Mary Creagh says failure to act in Syria “opened the door to ISIS”

6th July, 2015 1:32 pm

mary creagh

Shadow International Development Secretary Mary Creagh has said that the failure of western governments to act against Bashar al-Assad in 2013 helped give rise to jihadist group ISIS. Writing for Progress Magazine, Creagh describes the vote that stopped the possibility of UK intervention in Syria as a “shock defeat” that “reverberated around the world”.

Following the use of chemical weapons in Syria two years ago, the Government put forward a motion to begin military action against Assad’s regime. Creagh outlines the series of criteria Labour put forward that the proposed action would have to meet for the party to support it – and says there was a “widely held view that the doctrine of humanitarian intervention and the responsibility to protect gave a legal basis for intervention.”

The former leadership candidate says that there was a belief in Labour ranks that their opposition to the Government proposal would not be enough to stop it:

“The assumption was that we would vote for our motion and lose, and then the Tories would put their motion and win.
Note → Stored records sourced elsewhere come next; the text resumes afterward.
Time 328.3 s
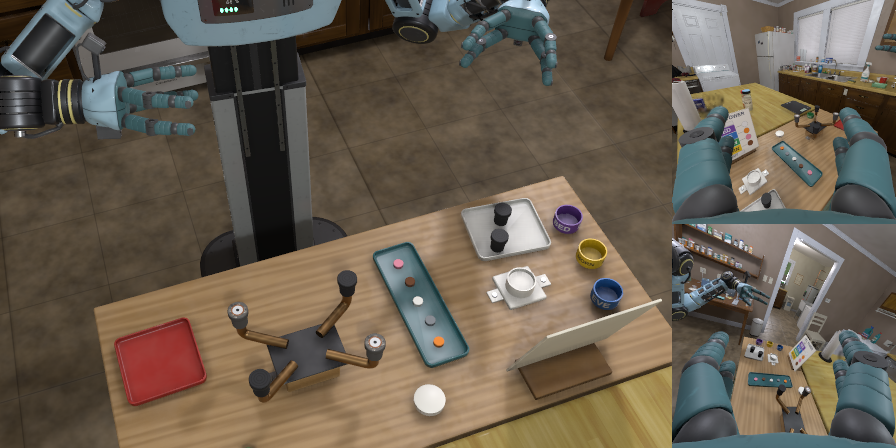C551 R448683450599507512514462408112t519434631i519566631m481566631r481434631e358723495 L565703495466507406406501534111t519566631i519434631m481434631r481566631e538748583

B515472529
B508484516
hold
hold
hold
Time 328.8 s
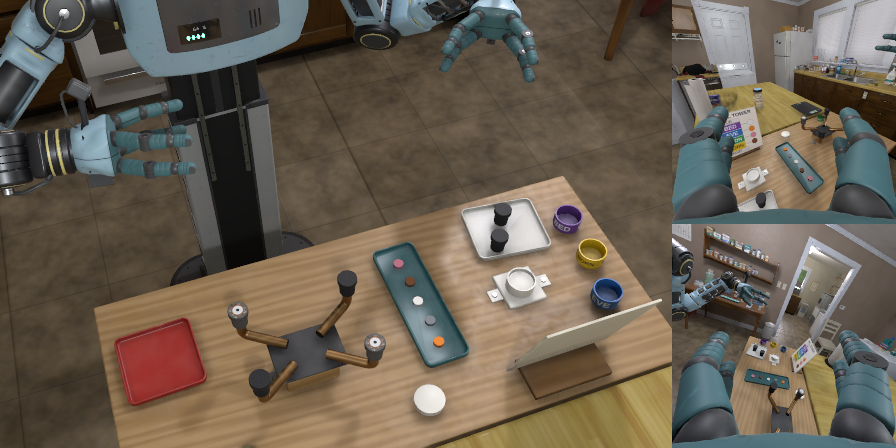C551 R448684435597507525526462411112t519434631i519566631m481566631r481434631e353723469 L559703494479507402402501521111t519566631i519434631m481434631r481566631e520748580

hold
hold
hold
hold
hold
On any future government motion, specifically authorising air strikes, Labour would, in all probability, have backed the government.”
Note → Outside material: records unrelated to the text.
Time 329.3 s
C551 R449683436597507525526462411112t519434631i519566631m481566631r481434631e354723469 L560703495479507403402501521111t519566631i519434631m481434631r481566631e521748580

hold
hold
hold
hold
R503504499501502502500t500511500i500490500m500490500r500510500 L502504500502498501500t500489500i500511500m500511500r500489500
There are rumours that Cameron will again propose airstrikes in Syria this summer, this time targeting ISIS bases following the terrorist attack in Tunisia last month. Many believe Labour will support this action, although Jeremy Corbyn has already said he is opposed to the idea.

But Creagh says that the action now is a direct result of inaction two years ago, which she argues came from Cameron’s failure “to do the heavy lifting with his backbenchers” and win enough support within his own party. The Wakefield MP writes:

“The west’s failure to protect the Syrian people from Assad’s state terror opened the door to Isis stepping in and offering resistance to his regime.”

Could this be the start of a new Labour position on Middle East intervention?